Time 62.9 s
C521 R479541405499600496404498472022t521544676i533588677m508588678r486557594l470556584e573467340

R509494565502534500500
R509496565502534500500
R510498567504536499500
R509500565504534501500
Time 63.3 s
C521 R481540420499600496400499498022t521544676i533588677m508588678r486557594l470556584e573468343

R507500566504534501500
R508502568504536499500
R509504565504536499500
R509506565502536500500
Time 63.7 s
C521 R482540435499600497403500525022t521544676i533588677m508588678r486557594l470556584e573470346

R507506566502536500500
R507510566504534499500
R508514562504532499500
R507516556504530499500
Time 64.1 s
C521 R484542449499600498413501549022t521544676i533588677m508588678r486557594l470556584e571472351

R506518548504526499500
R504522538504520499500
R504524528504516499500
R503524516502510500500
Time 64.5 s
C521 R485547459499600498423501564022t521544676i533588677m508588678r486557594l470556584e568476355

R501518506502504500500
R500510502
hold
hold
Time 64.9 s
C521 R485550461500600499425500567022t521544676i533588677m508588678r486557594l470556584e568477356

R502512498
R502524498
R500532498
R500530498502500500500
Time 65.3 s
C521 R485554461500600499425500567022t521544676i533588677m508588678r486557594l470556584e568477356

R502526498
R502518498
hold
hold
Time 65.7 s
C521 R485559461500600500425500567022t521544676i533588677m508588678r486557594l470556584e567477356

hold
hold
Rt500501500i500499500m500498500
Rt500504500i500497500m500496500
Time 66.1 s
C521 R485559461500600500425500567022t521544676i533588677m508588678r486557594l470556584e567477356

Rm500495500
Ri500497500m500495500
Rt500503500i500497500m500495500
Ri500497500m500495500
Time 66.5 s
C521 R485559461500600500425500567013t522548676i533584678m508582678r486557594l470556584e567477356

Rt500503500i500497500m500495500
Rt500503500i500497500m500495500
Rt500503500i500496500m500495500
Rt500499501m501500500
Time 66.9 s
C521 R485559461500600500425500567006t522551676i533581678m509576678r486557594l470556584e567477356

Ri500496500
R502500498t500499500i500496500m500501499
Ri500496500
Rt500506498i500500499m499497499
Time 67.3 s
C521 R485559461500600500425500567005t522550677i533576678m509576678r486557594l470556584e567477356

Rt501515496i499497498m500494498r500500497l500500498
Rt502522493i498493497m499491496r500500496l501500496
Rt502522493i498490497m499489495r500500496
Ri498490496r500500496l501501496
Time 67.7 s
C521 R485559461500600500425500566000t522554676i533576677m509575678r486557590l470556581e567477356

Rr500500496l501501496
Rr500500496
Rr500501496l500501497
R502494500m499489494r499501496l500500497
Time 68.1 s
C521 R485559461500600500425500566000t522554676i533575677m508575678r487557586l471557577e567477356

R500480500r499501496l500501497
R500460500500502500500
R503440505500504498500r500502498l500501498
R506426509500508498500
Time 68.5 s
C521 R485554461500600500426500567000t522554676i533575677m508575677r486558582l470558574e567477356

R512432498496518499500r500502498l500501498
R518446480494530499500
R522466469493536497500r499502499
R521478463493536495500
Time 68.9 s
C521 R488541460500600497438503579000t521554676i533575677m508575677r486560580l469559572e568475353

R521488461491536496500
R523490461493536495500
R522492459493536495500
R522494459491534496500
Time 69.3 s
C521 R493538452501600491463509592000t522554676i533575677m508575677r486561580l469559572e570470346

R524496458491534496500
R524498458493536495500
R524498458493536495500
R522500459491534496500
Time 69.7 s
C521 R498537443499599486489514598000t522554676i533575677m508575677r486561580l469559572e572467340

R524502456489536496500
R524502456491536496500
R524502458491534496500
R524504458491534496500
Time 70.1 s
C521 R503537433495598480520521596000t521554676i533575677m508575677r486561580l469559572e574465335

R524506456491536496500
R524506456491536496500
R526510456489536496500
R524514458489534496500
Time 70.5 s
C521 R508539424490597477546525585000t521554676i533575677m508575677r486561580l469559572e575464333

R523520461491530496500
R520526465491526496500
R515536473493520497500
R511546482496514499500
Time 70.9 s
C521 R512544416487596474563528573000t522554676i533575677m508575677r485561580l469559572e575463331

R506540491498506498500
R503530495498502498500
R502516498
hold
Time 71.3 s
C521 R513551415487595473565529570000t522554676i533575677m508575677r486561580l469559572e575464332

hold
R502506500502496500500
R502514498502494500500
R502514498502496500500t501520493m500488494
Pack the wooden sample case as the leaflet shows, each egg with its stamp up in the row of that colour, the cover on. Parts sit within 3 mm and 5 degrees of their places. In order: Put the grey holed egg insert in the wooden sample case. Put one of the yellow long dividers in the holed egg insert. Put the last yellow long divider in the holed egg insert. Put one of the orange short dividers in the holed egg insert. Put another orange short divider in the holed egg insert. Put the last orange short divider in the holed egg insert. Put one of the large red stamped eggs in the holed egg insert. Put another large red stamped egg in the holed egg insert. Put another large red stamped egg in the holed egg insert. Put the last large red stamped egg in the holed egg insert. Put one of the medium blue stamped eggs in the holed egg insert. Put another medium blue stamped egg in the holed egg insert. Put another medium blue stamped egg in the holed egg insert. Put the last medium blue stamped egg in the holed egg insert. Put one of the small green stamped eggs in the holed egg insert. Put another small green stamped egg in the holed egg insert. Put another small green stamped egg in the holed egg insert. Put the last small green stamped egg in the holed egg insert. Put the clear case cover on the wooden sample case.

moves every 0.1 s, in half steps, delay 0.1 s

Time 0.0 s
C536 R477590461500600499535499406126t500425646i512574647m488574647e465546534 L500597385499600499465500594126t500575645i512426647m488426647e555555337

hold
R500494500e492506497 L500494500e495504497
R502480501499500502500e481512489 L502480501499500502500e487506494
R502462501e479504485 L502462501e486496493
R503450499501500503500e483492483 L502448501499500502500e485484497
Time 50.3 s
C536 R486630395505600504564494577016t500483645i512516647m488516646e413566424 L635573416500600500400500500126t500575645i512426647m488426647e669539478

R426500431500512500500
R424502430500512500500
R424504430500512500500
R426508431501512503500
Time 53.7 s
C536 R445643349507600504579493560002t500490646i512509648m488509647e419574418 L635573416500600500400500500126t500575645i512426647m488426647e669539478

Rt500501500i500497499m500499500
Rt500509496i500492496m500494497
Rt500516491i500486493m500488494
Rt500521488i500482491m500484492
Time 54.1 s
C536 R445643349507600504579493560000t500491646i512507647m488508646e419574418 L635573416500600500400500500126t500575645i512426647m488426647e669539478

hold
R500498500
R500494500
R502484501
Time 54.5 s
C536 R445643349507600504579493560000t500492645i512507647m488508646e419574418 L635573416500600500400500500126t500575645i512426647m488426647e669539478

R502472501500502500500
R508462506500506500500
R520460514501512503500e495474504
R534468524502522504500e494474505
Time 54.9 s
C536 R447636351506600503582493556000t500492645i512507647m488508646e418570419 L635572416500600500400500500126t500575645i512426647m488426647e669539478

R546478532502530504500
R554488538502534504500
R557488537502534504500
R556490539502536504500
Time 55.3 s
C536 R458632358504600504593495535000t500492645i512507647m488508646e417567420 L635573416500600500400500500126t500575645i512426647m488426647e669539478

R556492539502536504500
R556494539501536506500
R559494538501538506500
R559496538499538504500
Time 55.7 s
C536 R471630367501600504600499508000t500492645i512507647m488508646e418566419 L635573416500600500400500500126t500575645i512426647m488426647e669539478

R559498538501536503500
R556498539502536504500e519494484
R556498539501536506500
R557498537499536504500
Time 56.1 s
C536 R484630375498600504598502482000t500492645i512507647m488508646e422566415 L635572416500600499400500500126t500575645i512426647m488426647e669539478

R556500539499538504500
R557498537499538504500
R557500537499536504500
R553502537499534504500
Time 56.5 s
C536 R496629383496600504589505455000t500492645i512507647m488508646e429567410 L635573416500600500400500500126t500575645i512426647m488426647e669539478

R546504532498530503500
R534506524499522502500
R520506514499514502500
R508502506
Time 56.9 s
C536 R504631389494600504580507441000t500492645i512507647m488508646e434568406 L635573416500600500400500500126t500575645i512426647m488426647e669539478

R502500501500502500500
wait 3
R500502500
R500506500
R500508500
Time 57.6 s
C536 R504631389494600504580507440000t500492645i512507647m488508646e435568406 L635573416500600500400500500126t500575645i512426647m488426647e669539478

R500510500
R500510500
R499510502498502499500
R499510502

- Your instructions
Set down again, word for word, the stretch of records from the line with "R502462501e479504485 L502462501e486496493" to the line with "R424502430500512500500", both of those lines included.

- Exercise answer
R502462501e479504485 L502462501e486496493
R503450499501500503500e483492483 L502448501499500502500e485484497
Time 50.3 s
C536 R486630395505600504564494577016t500483645i512516647m488516646e413566424 L635573416500600500400500500126t500575645i512426647m488426647e669539478

R426500431500512500500
R424502430500512500500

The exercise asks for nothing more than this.